The Bureau of Justice Statistics said in an email that the F.B.I. took a survey in April 2020 to determine how many agencies planned to make the transition: “The results of that survey indicated 75 percent of law enforcement agencies (representing 81 percent of the U.S. population) were committed to transitioning to NIBRS by the Jan. 1, 2021, deadline.”
That would be well below the roughly 90 percent of eligible agencies that annually report data under S.R.S., and it’s unclear how many agencies made the switch this year.
“Many police departments have not moved forward quickly enough to embrace the move to NIBRS,” Mr.

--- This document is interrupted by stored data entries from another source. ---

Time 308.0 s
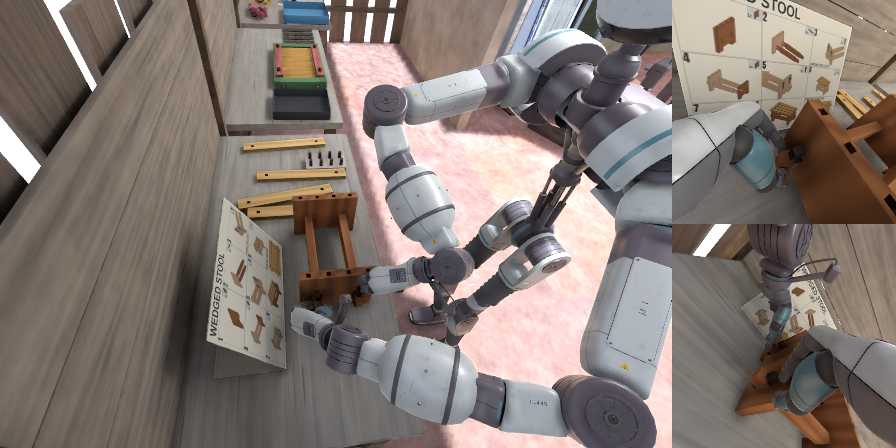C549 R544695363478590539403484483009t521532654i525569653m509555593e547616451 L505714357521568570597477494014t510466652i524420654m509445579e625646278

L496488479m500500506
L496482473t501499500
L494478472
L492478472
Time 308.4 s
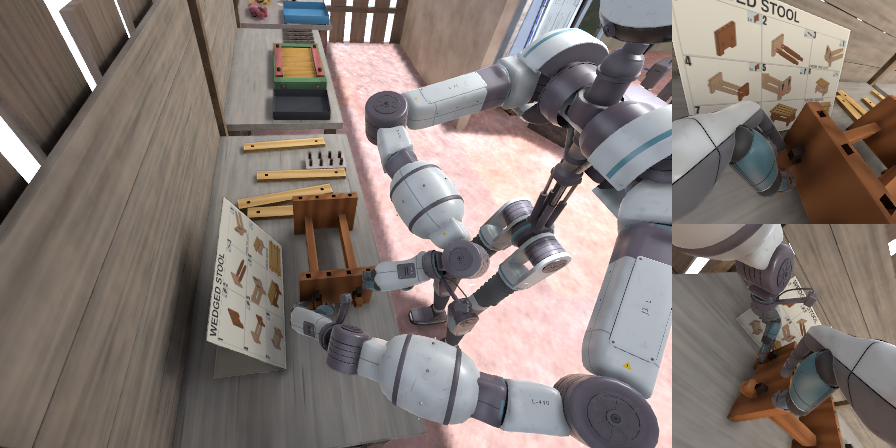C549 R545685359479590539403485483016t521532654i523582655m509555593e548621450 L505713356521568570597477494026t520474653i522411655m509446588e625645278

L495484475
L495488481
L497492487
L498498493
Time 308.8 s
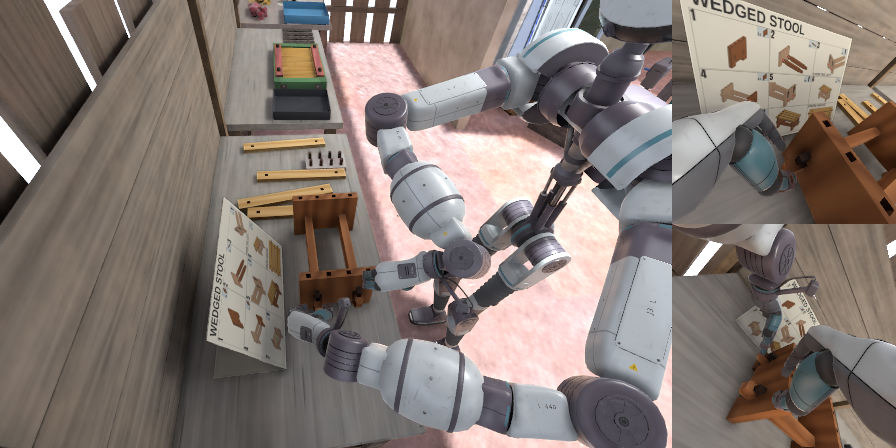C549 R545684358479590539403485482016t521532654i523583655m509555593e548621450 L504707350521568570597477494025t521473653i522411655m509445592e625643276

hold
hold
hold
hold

Ratcliffe said. “I suspect this is due to a lack of knowledge about NIBRS, staffing challenges of the pandemic, and the impact of other more immediate pressures on police departments.”
The Bureau of Justice Statistics says it has “been working on a set of estimation procedures, with input and support from the F.B.I., to generate national crime statistics based on the reported NIBRS data.” Even in the best case, however, the number of murders reported nationally in 2021 will be much more of an estimate than we are generally used to, and it will be challenging to assess crime trends for the next few years.
Another reason it will be hard to compare crime statistics in 2021 with previous years is that eliminating the hierarchy rule will undoubtedly lead to an increase in the number of crimes reported.
This shouldn’t have much effect on the number of murders reported each year, because murder sits atop the hierarchy. But there may be increases in other types of offenses that could create some misleading headlines.
The F.B.I. estimated in 2014 that 11 percent of all criminal episodes involved multiple offenses, and that converting to NIBRS would lead to a 2 percent increase in offenses.
The upside to the new system will be more insight into a wider array of crimes at both the local and national level. But the expected growing pains will occur during a period when reliable reporting of crime trends may be particularly relevant.